Learnèd cowboy joshing on the dusty plains

Cowboy cuisine you were probably unaware of, from the tv Western Rawhide S7 E8 “Damon’s Road: Part II” (first aired 11/20/64), in a short bit in which the drovers on a cattle drive are treated to a fancy brunch out on the dusty plains (literally on the trail), with the trail boss Gil Favor (played by Eric Fleming) getting his own table (white tablecloth, nice glassware, and all). The cook, assuming the role of a French chef, appears with a dish made specially for Favor: eggs à la Robespierre!. He removes the lid from the silver serving dish to reveal what Favor confirms is indeed eggs à la Robespierre, explaining wryly:

eggs in the shell with their heads cut off

(as I took the words down on the fly). And the brief scene comes quickly to a close, with everyone returning to the main story line. Nothing draws attention to the line, which goes by in an instant. Snap.

From IMDb on the episode:


(#1) From the episode: actors Paul Brinegar (as Wishbone), Fritz Weaver (as Jonathan Damon)

Favor breaks out of jail and gets the unpaid railroad workers to demand their jobs back by lying to them that [railroad man Jonathan] Damon [played by Fritz Weaver] has had their pay money all along. A workers battle is averted with a first fight between Favor and Damon.

Besides Fleming, the series starred a young (and beautiful but ruggedly masculine) Clint Eastwood as drover Rowdy Yates. This particular episode also featured Barbara Eden as a dancehall girl.

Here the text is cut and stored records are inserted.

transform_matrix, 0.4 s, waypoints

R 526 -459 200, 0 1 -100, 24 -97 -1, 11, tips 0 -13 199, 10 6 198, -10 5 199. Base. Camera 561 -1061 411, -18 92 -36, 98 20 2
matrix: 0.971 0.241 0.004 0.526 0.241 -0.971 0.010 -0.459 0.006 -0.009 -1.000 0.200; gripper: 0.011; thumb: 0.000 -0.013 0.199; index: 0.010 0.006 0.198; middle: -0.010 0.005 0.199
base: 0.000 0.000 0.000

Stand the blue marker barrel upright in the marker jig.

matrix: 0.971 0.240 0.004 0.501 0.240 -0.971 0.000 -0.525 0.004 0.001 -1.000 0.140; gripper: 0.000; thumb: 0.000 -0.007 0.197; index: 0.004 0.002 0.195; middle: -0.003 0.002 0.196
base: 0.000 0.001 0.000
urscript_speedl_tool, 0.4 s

Off with Robespierre! From Wikipedia about the celebrated beheadee:


(#2) Giacomo Aliprandi (engraver) and Giacomo Beys (illustrator), “The Death of Robespierre,” Liberty, Equality, Fraternity (source)

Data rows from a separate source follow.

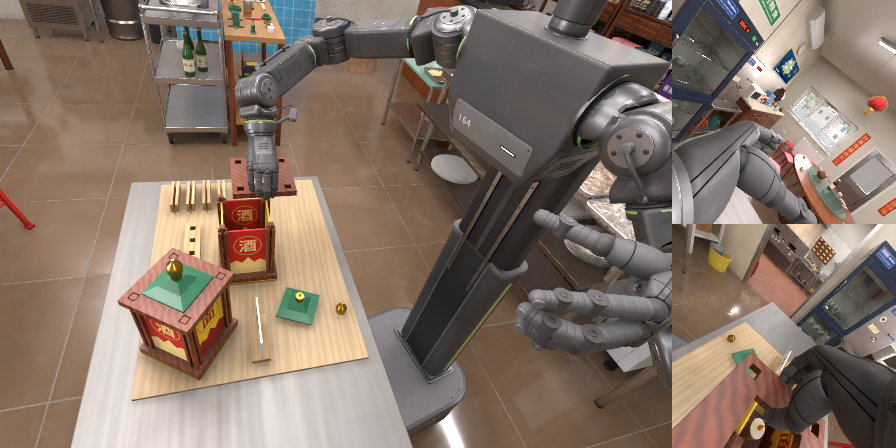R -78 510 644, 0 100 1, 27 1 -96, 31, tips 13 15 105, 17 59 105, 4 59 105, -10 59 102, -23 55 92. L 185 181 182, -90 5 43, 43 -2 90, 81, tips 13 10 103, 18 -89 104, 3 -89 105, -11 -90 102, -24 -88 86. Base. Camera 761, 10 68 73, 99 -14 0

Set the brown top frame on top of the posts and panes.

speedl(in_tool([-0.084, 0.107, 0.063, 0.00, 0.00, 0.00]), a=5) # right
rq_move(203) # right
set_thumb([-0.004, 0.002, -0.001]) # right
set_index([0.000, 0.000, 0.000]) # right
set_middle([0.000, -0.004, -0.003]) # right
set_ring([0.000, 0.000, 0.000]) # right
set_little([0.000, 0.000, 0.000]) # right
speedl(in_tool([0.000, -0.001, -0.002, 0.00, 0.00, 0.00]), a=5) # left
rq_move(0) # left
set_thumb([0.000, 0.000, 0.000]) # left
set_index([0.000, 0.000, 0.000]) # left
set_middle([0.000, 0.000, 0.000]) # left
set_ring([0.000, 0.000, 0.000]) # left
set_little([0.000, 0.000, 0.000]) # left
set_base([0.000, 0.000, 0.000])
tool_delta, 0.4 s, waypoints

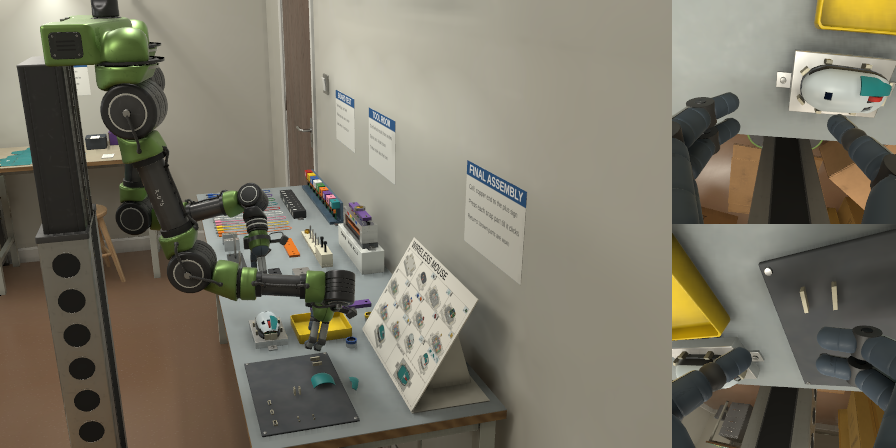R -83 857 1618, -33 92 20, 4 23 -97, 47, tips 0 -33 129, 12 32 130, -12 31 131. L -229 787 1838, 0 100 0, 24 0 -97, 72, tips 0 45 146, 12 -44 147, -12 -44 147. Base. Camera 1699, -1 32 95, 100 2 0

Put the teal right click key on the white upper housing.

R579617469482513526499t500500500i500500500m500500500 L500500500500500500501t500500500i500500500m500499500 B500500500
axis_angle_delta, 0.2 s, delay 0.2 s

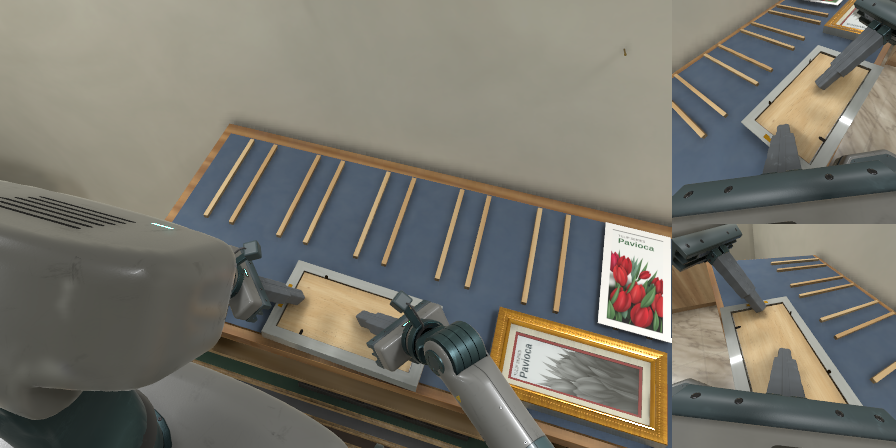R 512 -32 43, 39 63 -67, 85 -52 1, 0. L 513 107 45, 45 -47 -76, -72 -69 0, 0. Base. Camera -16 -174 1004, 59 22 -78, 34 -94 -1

Maximilien François Marie Isidore de Robespierre (… 6 May 1758 – 28 July 1794) was a French lawyer and politician, as well as one of the best known and most influential figures associated with the French Revolution. As a member of the Constituent Assembly and the Jacobin Club, Robespierre was an outspoken advocate for the citizens without a voice, for their unrestricted admission to the National Guard, to public offices, and for the right to petition. He campaigned for universal manhood suffrage, abolition of celibacy and the abolition of slavery in the French colonies. Robespierre played an important part in the agitation which brought about the fall of the French Legislative Assembly in August 1792 and the summoning of a National Convention.

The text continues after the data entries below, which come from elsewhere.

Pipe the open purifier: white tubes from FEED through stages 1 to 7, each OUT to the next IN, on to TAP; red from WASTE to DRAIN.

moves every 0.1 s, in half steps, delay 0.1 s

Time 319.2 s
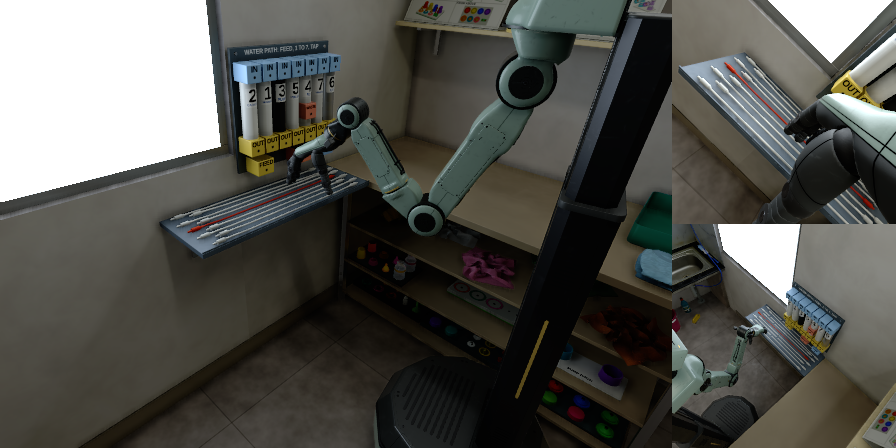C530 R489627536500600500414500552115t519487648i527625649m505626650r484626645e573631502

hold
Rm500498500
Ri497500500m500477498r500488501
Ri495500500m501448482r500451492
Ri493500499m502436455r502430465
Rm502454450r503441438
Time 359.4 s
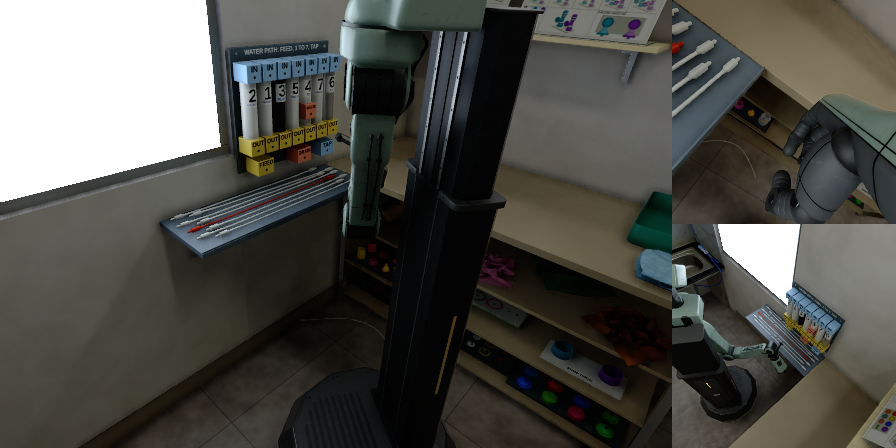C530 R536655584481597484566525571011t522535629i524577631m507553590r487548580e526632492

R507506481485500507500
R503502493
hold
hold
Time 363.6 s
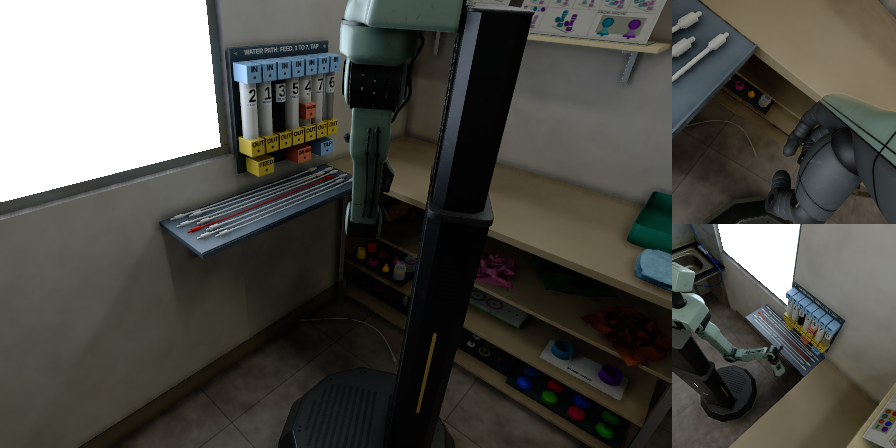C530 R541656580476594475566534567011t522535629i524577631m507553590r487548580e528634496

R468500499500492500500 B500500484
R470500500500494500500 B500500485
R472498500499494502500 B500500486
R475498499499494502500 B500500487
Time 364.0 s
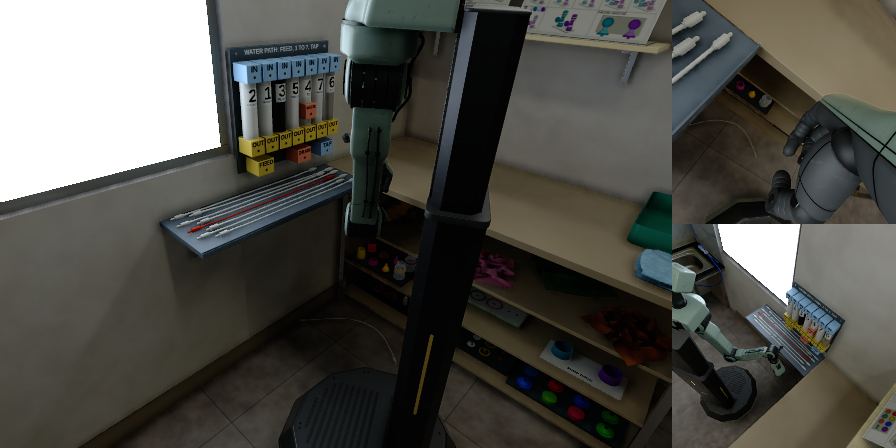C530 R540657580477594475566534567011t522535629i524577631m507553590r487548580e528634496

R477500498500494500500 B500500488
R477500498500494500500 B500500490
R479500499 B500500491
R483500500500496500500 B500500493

As one of the leading members of the insurrectionary Paris Commune, Robespierre was elected as deputy to the French Convention early September 1792. He is best known for his role what was later called the “reign of Terror” and his disputed role in political trials and executions one year later. When France threatened to fall apart in the summer of 1793, the republic was severely centralized to become “one and indivisible”. In July he was appointed as a member of the powerful Committee of Public Safety being popular and well connected to the Paris Commune. He exerted his influence to suppress the Girondins to the right, the Hébertists to the left and the Dantonists to the middle. As part of his attempts to use extreme measures to control political activity in France, Robespierre moved against his former friends, the more moderate Danton, and Desmoulins, who were executed in April 1794. The Terror ended four months later with Robespierre’s arrest on 9 Thermidor and his execution, events that initiated a period known as the Thermidorian Reaction.

Sometimes the beheading is literal, sometimes (as for Favor’s eggs) metaphorical.